Sometimes I’m bad at making plans. This weekend was one of those times, and I was a bit ticked at myself when Friday rolled around. The forecast was great, and I wanted to be in the mountains. I started pouring over maps and trip reports, but without a car, it was mostly an exercise in frustration. Perhaps I need to forget about planning?
I decided I would ditch my plans in favour of piece of cardboard. On one side it said “The Mountains” and the other, “Vancouver”. I would stand by the Sea-to-Sky and see where it took me. I packed a very light bag and caught the buses out toward Caufield Saturday morning.
The bus dropped me off at the “legendary” hitching spot, and within five minutes a old sedan had stopped for me.
“Where you headed?’
“I don’t know. How about you?”
“Cypress Peak. Want to come?”
I hopped in. It seemed fortunate that they picked me up, because they apparently had done no planning whatsoever. But I this strategy usually works for them; supposedly they once found Brew Hut in low-visibility with a map drawn on a napkin. I guided them up to the trailhead and answered their questions about the route. I figured I would exit via Brandywine, and texted a friend to be my emergency contact. Travelling from Mount Brew to Brandwine and is called the Alcoholic Traverse, and people dub the Cypress to Brandywine variation the Semi-Alcoholic.
We were stopped by the waterbars shortly before R200. Just as we were parking, a Nissan X-terra drove by and offered us a lift to for the last few kms. The driver said he was just out for a drive. His “eat wild” ball cap said otherwise. We guessed later that he thought we were a bunch of hippy-environmentalist-vegans who would be appalled for his real reason to be up there.
I hiked with my new friends up to the col below Cypress and bid them adieu. They were really cool, and one them is starting at UBC. Hopefully we’ll see him around. I sat alone and stared at the map. I had downloaded one trip report onto my phone during the car ride, but it that party had turned around after the first quarter of the route. I guess all I’d have to on was the route line drawn on the map.
I wandered north through the alpine. The route follows the line of mountains between the Squamish and Cheakamus rivers, and the views are both constant and spectacular. There was a bit of snow hanging around in places, and I was worried about the glaciers since the route line on my map told me to cross them. Fall is usually the worst time for glacier travel since thin snow can hide the crevasses, but not support your weight. When I arrived at the glacier below Fee, there was indeed a few inches of snow, but I was able to hike below it. I know the glaciers on this route have a mellow reputation, and I think Baldwin’s book recommends the traverse early season, but there are still some crevasses I’d rather not fall into.

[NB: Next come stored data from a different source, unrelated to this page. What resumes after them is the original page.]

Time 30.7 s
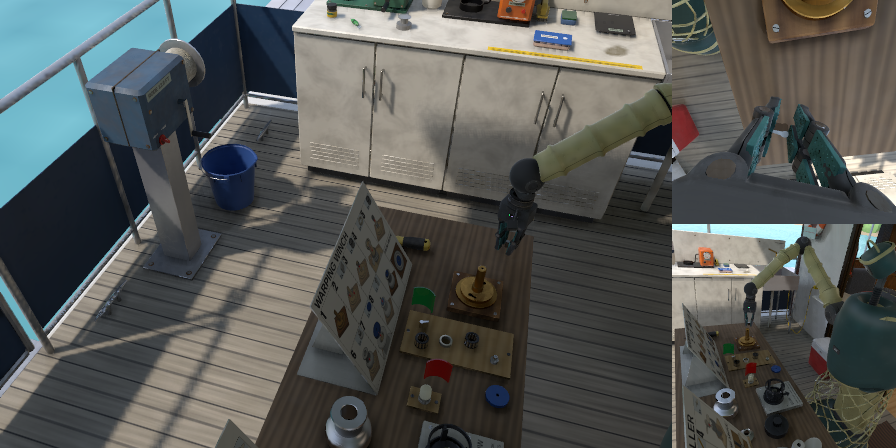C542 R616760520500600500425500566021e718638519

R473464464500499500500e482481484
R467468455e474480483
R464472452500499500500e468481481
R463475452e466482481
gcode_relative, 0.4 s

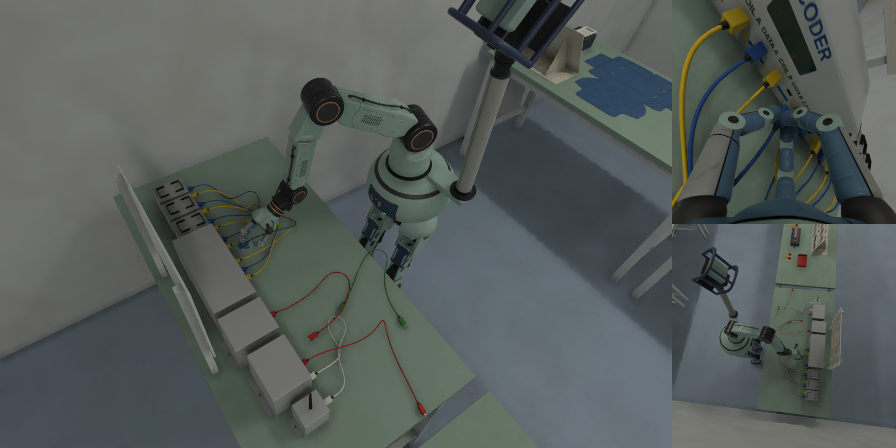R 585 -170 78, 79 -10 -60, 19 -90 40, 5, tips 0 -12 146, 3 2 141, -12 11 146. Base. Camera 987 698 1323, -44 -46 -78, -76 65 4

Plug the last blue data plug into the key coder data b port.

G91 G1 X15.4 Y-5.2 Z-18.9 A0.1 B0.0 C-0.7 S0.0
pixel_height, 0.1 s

At the small lake below Fee I stopped for the day. I had packed only a -3C sleeping bag and a piece of Tyvek I begged from a construction site the night before. The skies looked clear, so I didn’t bother making Tyvek tarp and just curled up in my sleeping bag.
I woke up with frost covering my sleeping bag at 2am and struggled to keep warm. It didn’t work that well. I guess the season for open bivys with a light bag is over. The night was only going to get colder and by 3am I gave up sleeping and got a move on. Continuing to avoid the glaciers brought me a bit closer than I’d like the walls of disgusting choss that is Mount Fee, and I was a glad to both have a helmet and be travelling before dawn.

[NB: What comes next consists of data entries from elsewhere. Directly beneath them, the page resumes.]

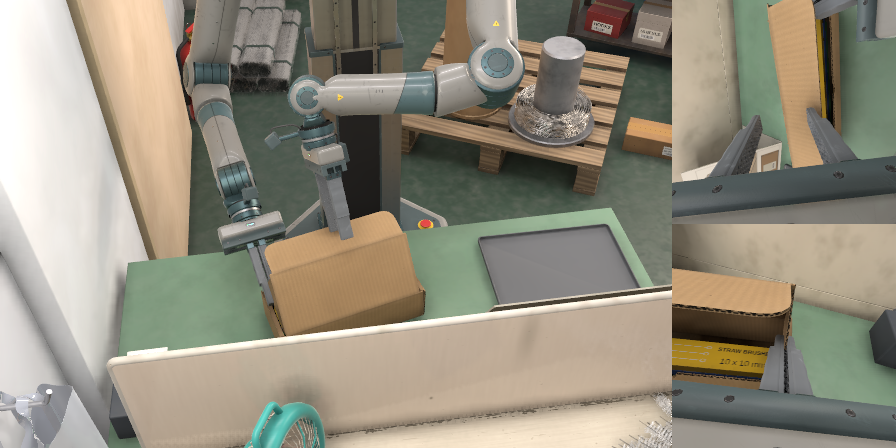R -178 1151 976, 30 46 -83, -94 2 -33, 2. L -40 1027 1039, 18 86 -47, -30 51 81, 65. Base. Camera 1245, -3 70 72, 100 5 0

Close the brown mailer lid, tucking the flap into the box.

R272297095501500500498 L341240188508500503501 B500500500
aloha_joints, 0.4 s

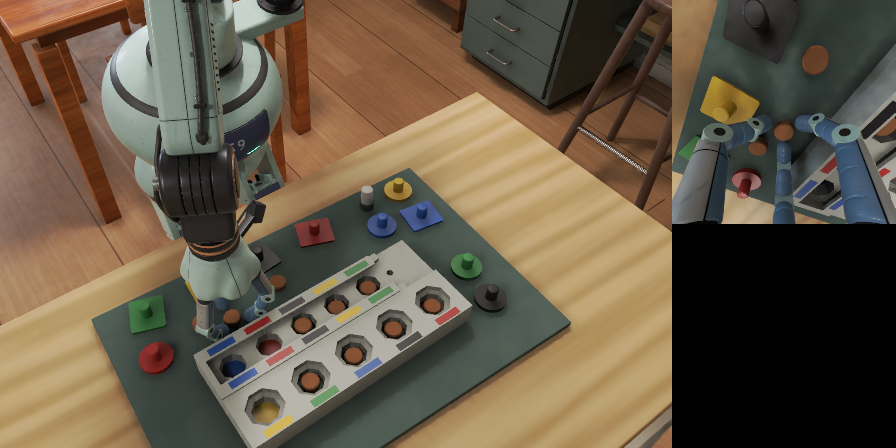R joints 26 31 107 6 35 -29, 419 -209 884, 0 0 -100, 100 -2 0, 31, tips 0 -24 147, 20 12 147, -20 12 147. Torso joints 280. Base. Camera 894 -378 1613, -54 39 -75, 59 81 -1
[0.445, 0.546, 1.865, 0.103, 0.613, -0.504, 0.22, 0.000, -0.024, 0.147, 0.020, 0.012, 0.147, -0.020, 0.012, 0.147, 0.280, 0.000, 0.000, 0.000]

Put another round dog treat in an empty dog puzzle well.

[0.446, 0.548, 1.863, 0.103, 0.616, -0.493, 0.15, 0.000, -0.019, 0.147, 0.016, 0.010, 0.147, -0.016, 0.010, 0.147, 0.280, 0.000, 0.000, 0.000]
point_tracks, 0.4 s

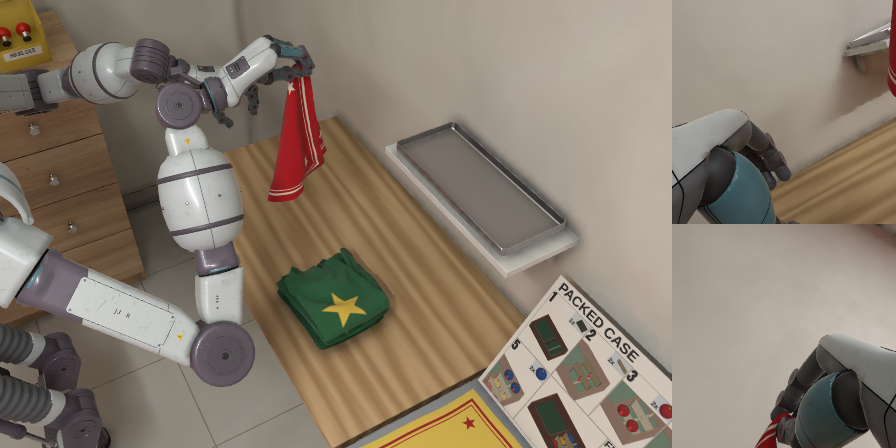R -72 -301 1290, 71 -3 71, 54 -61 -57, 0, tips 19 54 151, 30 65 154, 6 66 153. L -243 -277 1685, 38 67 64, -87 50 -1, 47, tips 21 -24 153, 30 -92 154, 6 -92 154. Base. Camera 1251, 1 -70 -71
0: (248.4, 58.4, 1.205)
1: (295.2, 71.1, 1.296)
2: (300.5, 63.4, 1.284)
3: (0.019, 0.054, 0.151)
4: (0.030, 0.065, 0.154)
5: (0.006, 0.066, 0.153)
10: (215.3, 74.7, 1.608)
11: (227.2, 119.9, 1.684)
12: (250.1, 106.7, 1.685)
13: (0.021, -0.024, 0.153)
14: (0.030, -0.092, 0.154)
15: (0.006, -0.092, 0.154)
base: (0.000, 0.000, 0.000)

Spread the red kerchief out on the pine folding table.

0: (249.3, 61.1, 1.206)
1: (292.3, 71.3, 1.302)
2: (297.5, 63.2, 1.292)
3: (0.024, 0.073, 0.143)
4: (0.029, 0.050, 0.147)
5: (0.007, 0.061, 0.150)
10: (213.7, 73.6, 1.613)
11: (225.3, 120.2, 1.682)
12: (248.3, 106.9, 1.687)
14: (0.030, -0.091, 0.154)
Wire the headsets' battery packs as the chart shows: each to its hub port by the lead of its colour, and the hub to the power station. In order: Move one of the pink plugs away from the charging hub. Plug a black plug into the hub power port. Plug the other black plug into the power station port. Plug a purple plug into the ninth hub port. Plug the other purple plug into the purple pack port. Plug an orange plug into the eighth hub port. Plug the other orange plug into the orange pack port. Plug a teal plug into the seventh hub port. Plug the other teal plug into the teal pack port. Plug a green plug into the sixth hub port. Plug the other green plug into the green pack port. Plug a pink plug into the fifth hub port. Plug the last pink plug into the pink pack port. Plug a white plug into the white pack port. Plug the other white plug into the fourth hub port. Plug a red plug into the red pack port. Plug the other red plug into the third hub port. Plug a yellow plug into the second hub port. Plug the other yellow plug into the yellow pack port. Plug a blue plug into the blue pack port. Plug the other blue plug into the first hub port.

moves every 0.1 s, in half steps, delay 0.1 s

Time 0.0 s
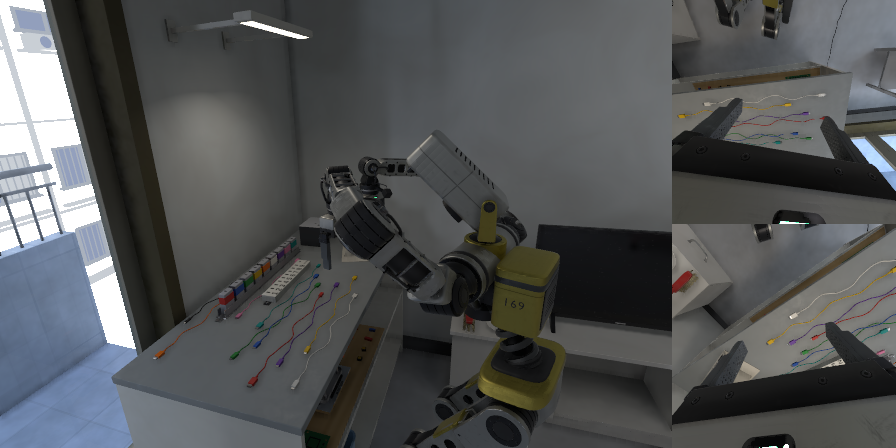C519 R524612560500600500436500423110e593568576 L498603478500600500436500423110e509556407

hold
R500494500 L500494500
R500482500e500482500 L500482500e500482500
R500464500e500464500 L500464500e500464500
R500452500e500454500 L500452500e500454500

The moon was so bright my headlamp stayed in my pack. At 4am I took off my jacket and had to repack my bag. A second later I reached for my headlamp to better see the map. It, and the bag of essentials that comes on every trip, was gone. Shit. I searched around, but it was pretty tough without a headlamp.
I started to retrace my steps through boulder field. I was pleased with my ability to follow the occasional footprint, and am considering a career as a bounty hunter. I returned to my bivy empty handed. Double shit. I decided to wait for the sunrise before heading forward again.
When I got back to my turnaround point just after dawn, I saw the bag lying just behind the rock I stopped at. Yep.
The rest of the way to Brandywine went quickly. The route might be nicer with a bit more snow though because there’s a lot of crappy talus hiking. I tagged the summit of Brandywine and chatted with the many people on route. They marvelled at my 26L bag. I told them it was a result of poor decisions.
A small backhoe was at work trailbuilding in Brandywine meadows. I made it halfway down the road to the highway before I was picked up, and a couple rides later I was on a bus home. One couple I travelled with claimed to have been at Keyhole hotsprings over the weekend.
So I guess it worked out. I’m keeping the sign.